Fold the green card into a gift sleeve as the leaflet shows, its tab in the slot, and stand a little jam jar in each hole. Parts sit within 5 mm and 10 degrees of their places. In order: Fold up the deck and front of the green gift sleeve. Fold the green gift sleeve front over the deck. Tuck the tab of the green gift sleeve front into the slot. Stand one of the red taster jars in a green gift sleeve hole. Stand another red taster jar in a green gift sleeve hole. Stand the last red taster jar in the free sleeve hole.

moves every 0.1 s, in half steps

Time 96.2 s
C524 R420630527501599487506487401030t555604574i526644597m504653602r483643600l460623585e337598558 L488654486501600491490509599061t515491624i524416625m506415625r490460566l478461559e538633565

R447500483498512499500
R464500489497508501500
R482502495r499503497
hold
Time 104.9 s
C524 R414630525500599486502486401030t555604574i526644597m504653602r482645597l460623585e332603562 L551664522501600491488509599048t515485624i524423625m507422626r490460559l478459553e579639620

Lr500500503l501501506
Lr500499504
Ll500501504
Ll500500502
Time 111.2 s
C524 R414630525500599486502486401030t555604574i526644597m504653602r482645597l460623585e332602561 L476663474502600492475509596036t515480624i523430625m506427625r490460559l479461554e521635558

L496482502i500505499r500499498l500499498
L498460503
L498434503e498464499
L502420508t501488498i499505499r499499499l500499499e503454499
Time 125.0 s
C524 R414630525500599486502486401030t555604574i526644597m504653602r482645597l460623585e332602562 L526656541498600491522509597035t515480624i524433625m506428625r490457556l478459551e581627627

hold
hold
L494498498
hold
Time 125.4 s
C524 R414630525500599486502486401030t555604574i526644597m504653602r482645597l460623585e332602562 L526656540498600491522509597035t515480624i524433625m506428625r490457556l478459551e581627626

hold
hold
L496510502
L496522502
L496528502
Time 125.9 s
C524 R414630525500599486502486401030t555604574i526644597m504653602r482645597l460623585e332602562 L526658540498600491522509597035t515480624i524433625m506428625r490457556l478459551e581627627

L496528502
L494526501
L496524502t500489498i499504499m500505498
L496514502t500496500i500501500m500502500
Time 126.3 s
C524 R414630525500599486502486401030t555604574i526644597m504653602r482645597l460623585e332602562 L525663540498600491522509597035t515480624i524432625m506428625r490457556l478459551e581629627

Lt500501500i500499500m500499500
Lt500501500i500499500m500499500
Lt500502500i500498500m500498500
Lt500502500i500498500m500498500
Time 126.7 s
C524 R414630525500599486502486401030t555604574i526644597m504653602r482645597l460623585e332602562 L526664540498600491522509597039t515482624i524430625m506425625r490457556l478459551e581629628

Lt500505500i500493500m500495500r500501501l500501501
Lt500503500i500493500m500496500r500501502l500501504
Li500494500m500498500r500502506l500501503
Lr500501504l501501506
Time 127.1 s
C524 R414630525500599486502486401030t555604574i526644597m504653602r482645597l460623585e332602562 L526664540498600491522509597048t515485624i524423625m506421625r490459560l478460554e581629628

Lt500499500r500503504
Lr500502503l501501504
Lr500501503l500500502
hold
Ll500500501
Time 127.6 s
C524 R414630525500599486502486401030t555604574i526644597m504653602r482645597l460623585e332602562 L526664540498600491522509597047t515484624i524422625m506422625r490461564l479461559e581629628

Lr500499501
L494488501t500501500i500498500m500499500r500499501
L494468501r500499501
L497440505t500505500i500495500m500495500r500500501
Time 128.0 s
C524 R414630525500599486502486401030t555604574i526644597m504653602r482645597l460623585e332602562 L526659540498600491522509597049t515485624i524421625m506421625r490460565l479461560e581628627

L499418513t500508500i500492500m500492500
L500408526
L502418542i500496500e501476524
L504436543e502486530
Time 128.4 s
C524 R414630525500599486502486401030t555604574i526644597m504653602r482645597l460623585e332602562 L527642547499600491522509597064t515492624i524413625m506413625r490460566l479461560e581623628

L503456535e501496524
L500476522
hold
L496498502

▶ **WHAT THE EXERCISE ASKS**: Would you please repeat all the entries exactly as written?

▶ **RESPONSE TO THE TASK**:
Fold the green card into a gift sleeve as the leaflet shows, its tab in the slot, and stand a little jam jar in each hole. Parts sit within 5 mm and 10 degrees of their places. In order: Fold up the deck and front of the green gift sleeve. Fold the green gift sleeve front over the deck. Tuck the tab of the green gift sleeve front into the slot. Stand one of the red taster jars in a green gift sleeve hole. Stand another red taster jar in a green gift sleeve hole. Stand the last red taster jar in the free sleeve hole.

moves every 0.1 s, in half steps

Time 96.2 s
C524 R420630527501599487506487401030t555604574i526644597m504653602r483643600l460623585e337598558 L488654486501600491490509599061t515491624i524416625m506415625r490460566l478461559e538633565

R447500483498512499500
R464500489497508501500
R482502495r499503497
hold
Time 104.9 s
C524 R414630525500599486502486401030t555604574i526644597m504653602r482645597l460623585e332603562 L551664522501600491488509599048t515485624i524423625m507422626r490460559l478459553e579639620

Lr500500503l501501506
Lr500499504
Ll500501504
Ll500500502
Time 111.2 s
C524 R414630525500599486502486401030t555604574i526644597m504653602r482645597l460623585e332602561 L476663474502600492475509596036t515480624i523430625m506427625r490460559l479461554e521635558

L496482502i500505499r500499498l500499498
L498460503
L498434503e498464499
L502420508t501488498i499505499r499499499l500499499e503454499
Time 125.0 s
C524 R414630525500599486502486401030t555604574i526644597m504653602r482645597l460623585e332602562 L526656541498600491522509597035t515480624i524433625m506428625r490457556l478459551e581627627

hold
hold
L494498498
hold
Time 125.4 s
C524 R414630525500599486502486401030t555604574i526644597m504653602r482645597l460623585e332602562 L526656540498600491522509597035t515480624i524433625m506428625r490457556l478459551e581627626

hold
hold
L496510502
L496522502
L496528502
Time 125.9 s
C524 R414630525500599486502486401030t555604574i526644597m504653602r482645597l460623585e332602562 L526658540498600491522509597035t515480624i524433625m506428625r490457556l478459551e581627627

L496528502
L494526501
L496524502t500489498i499504499m500505498
L496514502t500496500i500501500m500502500
Time 126.3 s
C524 R414630525500599486502486401030t555604574i526644597m504653602r482645597l460623585e332602562 L525663540498600491522509597035t515480624i524432625m506428625r490457556l478459551e581629627

Lt500501500i500499500m500499500
Lt500501500i500499500m500499500
Lt500502500i500498500m500498500
Lt500502500i500498500m500498500
Time 126.7 s
C524 R414630525500599486502486401030t555604574i526644597m504653602r482645597l460623585e332602562 L526664540498600491522509597039t515482624i524430625m506425625r490457556l478459551e581629628

Lt500505500i500493500m500495500r500501501l500501501
Lt500503500i500493500m500496500r500501502l500501504
Li500494500m500498500r500502506l500501503
Lr500501504l501501506
Time 127.1 s
C524 R414630525500599486502486401030t555604574i526644597m504653602r482645597l460623585e332602562 L526664540498600491522509597048t515485624i524423625m506421625r490459560l478460554e581629628

Lt500499500r500503504
Lr500502503l501501504
Lr500501503l500500502
hold
Ll500500501
Time 127.6 s
C524 R414630525500599486502486401030t555604574i526644597m504653602r482645597l460623585e332602562 L526664540498600491522509597047t515484624i524422625m506422625r490461564l479461559e581629628

Lr500499501
L494488501t500501500i500498500m500499500r500499501
L494468501r500499501
L497440505t500505500i500495500m500495500r500500501
Time 128.0 s
C524 R414630525500599486502486401030t555604574i526644597m504653602r482645597l460623585e332602562 L526659540498600491522509597049t515485624i524421625m506421625r490460565l479461560e581628627

L499418513t500508500i500492500m500492500
L500408526
L502418542i500496500e501476524
L504436543e502486530
Time 128.4 s
C524 R414630525500599486502486401030t555604574i526644597m504653602r482645597l460623585e332602562 L527642547499600491522509597064t515492624i524413625m506413625r490460566l479461560e581623628

L503456535e501496524
L500476522
hold
L496498502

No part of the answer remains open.